Arbitrary lattice graph in 2D

Question

My purpose is to generate a graph representing a lattice, where the vertices are essentially the lattice sites. This lattice has to be periodic. That means the opposite boundaries are identical.
MWE for a square lattice:

nx = 5;
ny = 5;
DistributeDefinitions[nx, ny];
mat = (# + Transpose[#]) &[
    ArrayFlatten[
     ParallelTable[
      KroneckerDelta[Mod[xi + 1, nx, 1], xj] KroneckerDelta[yi, yj] + 
       KroneckerDelta[Mod[yi + 1, ny, 1], yj] KroneckerDelta[xi, 
         xj], {xi, nx}, {xj, nx}, {yi, ny}, {yj, ny}]]];

This essentially generates a periodic square lattice.
Now we can put a lattice site between two adjacent sites at one of the edges, which is shown in the below graph. To illustrate, there is 3 between 1 and 2, which was previously missing in the square lattice.
One can change this number from one to two, as shown below. Actually, this number can change, which I refer to as arbitrary (in the heading).

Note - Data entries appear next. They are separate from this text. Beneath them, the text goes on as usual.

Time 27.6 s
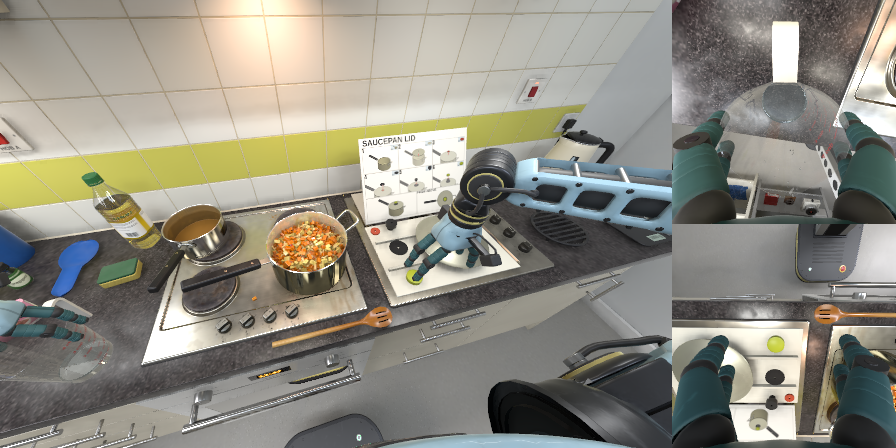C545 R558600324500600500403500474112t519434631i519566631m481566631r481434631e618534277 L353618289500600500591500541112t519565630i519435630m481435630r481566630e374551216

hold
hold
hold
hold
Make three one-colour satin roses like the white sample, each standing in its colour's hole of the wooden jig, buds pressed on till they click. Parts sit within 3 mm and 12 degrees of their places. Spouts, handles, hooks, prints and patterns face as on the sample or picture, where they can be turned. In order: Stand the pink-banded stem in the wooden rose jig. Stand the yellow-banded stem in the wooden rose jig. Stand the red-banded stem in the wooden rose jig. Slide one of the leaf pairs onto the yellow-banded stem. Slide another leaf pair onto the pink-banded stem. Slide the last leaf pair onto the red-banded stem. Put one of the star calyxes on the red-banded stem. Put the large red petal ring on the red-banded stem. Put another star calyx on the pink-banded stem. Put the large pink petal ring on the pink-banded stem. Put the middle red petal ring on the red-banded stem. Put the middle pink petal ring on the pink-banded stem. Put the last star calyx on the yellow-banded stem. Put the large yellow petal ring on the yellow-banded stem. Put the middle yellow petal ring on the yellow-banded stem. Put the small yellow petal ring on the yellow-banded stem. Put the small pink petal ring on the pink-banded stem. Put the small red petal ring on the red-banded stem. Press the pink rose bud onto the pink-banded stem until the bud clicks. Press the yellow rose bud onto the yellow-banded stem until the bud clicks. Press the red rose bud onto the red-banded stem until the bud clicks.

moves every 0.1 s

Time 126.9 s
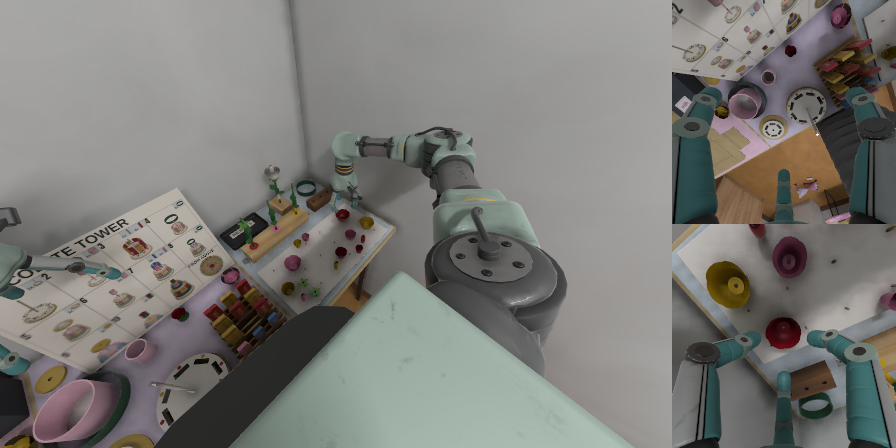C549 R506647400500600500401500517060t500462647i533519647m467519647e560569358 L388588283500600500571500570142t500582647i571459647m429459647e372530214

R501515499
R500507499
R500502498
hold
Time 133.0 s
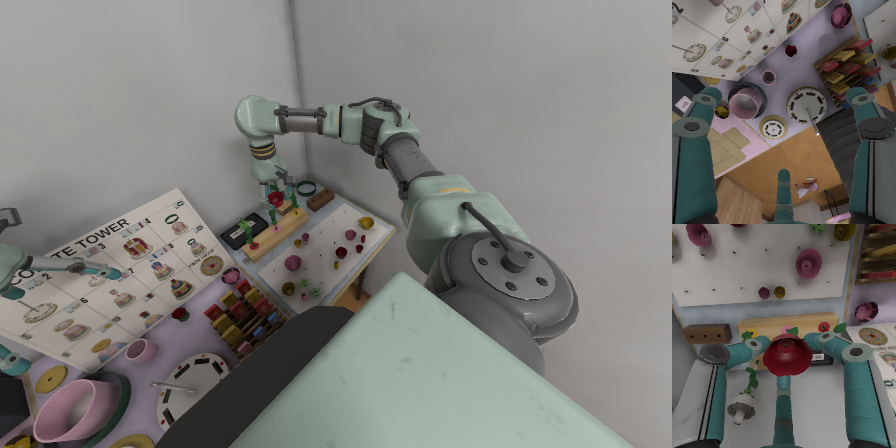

Is there a single piece of code that can generate all of these kinds of lattices? Unfortunately, I have to write a single piece of code for each of them. Importantly, there are periodic boundaries shown with red along the $y$-axis and black along the $. x$-axis

NEW EDIT:
After useful comments from @flinty, @David and @kglr. My update MWE:

ClearAll[nx, ny, mat, gph, nv, edgeA, i, j, nv, edgeA];
{nx, ny} = {4, 4};
mat = AdjacencyMatrix[ResourceFunction["TorusGraph"][{nx, ny}]];
gph = AdjacencyGraph[mat, VertexLabels -> Automatic];

nv[g_, v_, k_] := VertexList[NeighborhoodGraph[g, v]][[k]];
edgeA[m_, g_, v_, k_] := 
  EdgeAdd[
   g, {nv[g, v, 1] \[UndirectedEdge] Length[m] + 2 k + v^2 - 1, 
    Length[m] + 2 k + v^2 - 1 \[UndirectedEdge] nv[g, v, k + 1]}];
vertexA[m_, g_, v_, k_] := 
  EdgeDelete[
   edgeA[m, g, v, k], {nv[g, v, 1] \[UndirectedEdge] nv[g, v, k + 1]}];
checkA[m_, g_, v_, k_] := 
  If[(v < Length[VertexList[NeighborhoodGraph[g, 1]]] - 1 \[And] 
      v == k) \[Or] (nv[g, v, 1] < nv[g, v, k + 1]), 
   vertexA[m, g, v, k], Nothing];

DistributeDefinitions[mat, gph, checkA, nv, edgeA];

ParallelTable[
 checkA[mat, gph, i, j], {i, 1, Length[mat] - 1}, {j, 1, 
  Length[VertexList[NeighborhoodGraph[gph, 1]]] - 1}]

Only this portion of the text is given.